In the dressing room before each game, she told Texas Monthly in 2015, “we’d lock pinkies and say the Lord’s Prayer.”
The cheerleaders would also double as good-will ambassadors. Ms. Mitchell would accompany them on morale-boosting visits to hospitals and nursing homes, and to entertain troops abroad.
They were not without their critics. John Madden, when he was the coach of the Oakland Raiders, complained that the emphasis in sports coverage had shifted to “choreographers instead of coaches.” One reader complained to the advice columnist Ann Landers about the “older, sexier and more naked cheerleaders” being enlisted to energize spectators.
But Ms. Mitchell had ready responses.
“I would call after I’d get a letter and ask what the letter writer had been doing on Christmas Eve,” she was quoted as saying in “The Dallas Cowboys: The Outrageous History of the Biggest, Loudest, Most Hated, Best Loved Football Team in America” (2012), by Joe Nick Patoski. “Then I would tell them there were 12 girls who were in the DMZ in Korea performing in minus-20-degree weather serving their country.”
She continued, “When we’d go into a radar site or to a mess hall, I would tell the girls, ‘Now I want you to go and find the pimpliest, ugliest boy in this place, because he’s the one who needs you the most.’”
Suzanne Mitchell was born on July 7, 1943, in Fort Worth, to Willis Wilson Mitchell, a commercial pilot, and the former Nell Mitcham, a nurse.
She graduated from the University of Oklahoma with a degree in journalism.
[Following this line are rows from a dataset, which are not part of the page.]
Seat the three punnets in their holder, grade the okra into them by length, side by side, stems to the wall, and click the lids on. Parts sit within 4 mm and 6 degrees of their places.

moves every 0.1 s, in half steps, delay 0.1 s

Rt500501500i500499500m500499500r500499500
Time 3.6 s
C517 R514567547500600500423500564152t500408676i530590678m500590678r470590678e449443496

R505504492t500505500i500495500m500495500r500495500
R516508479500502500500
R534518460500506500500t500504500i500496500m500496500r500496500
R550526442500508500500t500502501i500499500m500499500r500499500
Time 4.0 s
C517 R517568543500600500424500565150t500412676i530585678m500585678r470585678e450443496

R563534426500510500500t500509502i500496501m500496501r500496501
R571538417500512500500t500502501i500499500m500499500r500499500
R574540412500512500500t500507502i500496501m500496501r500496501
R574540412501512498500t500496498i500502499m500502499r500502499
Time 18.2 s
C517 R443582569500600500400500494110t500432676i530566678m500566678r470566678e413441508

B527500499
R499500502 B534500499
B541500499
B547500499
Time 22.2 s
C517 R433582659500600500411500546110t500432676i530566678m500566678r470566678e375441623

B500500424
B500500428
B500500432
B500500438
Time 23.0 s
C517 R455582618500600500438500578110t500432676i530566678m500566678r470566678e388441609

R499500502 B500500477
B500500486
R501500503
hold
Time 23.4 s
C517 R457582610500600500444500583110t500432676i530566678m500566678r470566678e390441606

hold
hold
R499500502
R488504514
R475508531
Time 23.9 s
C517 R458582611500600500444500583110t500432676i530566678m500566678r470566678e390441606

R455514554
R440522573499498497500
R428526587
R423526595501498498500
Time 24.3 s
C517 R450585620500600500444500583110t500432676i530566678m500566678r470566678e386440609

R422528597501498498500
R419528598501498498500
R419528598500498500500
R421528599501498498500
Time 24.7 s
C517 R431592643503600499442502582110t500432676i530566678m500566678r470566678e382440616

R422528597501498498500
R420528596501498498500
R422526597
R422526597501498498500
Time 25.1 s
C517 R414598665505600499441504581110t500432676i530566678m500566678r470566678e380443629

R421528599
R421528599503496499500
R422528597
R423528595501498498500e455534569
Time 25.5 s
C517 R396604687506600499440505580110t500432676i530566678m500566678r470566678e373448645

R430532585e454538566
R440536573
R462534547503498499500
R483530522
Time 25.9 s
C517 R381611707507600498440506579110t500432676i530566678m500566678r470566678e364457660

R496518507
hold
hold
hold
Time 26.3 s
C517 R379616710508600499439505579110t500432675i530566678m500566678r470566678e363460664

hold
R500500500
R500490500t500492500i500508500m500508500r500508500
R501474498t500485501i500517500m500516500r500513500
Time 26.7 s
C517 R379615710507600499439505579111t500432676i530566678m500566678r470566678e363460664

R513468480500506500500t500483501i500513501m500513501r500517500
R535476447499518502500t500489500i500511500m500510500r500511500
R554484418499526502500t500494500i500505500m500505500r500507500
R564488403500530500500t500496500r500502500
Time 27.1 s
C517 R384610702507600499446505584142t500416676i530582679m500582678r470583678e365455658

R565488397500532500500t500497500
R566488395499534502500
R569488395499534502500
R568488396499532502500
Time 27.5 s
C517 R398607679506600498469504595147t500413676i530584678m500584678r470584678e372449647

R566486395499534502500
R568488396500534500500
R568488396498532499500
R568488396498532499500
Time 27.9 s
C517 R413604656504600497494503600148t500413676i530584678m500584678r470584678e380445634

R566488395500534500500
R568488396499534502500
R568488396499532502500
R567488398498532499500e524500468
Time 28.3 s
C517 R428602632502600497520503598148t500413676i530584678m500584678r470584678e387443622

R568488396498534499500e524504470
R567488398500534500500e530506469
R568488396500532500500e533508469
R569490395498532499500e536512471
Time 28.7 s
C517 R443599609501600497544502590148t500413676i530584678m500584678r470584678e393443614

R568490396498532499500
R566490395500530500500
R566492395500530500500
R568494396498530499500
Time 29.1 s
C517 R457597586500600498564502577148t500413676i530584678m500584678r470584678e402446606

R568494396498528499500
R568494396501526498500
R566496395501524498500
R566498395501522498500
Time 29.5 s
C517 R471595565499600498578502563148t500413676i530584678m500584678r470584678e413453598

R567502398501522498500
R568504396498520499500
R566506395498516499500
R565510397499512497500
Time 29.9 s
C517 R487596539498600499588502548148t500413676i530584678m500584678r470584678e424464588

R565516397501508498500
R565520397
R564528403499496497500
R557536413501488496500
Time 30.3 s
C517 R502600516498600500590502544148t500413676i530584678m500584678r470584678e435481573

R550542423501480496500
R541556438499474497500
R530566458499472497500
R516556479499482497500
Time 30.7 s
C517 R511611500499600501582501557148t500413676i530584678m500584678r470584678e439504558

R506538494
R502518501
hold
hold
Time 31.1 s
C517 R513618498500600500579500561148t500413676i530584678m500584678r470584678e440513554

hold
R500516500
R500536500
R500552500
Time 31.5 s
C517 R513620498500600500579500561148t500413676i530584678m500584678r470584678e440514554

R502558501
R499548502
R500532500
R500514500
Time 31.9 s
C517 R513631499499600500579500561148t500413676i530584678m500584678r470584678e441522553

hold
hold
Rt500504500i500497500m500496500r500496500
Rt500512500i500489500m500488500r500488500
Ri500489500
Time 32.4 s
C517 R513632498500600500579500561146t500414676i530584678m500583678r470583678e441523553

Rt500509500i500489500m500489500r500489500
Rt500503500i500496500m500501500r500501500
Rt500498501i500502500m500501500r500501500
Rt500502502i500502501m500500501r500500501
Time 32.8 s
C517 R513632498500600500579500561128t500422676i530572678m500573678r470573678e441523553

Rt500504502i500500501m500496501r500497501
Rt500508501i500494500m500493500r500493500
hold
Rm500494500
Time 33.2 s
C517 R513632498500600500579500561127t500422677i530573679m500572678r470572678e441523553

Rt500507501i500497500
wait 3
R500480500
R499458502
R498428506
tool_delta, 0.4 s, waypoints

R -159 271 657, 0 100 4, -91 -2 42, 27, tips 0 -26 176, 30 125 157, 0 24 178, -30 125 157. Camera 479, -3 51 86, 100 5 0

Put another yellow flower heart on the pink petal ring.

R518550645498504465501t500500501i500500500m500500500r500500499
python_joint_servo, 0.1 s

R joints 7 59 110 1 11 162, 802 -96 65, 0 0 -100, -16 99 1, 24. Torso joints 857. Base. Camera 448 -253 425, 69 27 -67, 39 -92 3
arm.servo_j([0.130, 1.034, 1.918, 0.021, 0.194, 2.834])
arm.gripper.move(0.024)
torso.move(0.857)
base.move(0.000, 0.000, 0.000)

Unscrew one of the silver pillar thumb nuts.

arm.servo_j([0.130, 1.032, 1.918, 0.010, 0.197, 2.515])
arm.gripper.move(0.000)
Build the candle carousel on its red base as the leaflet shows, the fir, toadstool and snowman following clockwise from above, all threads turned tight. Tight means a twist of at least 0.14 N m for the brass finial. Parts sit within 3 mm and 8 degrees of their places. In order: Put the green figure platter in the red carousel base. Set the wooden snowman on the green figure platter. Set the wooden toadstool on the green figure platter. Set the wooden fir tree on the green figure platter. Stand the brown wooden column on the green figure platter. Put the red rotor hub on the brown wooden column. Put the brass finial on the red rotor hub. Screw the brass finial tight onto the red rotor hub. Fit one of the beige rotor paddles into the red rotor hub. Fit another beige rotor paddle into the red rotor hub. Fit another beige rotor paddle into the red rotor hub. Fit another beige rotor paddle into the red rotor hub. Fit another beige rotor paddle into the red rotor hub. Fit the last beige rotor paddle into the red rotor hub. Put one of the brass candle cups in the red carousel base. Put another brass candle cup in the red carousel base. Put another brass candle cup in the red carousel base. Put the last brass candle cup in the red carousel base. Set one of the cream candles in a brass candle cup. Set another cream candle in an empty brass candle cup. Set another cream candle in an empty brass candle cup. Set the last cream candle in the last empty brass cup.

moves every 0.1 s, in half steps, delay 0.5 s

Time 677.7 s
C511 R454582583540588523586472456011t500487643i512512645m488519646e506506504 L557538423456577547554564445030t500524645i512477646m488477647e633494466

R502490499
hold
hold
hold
She married after college and moved with her husband (they divorced after several years) to New York, where she worked for the magazine publisher Ziff Davis and an ad agency and did public relations for the United States Olympic Ski Team.
When Schramm called her in the mid-1970s (she had been referred to him), she was a New York Jets fan and had never heard of him. But she agreed to a job interview.
“He asked me what I wanted to be in five years,” she recalled in the Texas Monthly interview. “I said, ‘Well, your chair looks pretty comfortable.’ He slammed his fist on the desk and he said, ‘You are hired.’”
Ms. Mitchell remained with the Cowboys as director of the cheerleaders from 1976 until the team was bought by Jerry Jones in 1989. After that, she held other jobs, far from football, but remained in touch with some of her former cheerleaders, who would remind her that she had succeeded in transforming the aspirations of many a young woman.
“I understand,” she once said, “that where little girls used to dream of being Miss America, now they dream about becoming a cheerleader for the Cowboys.”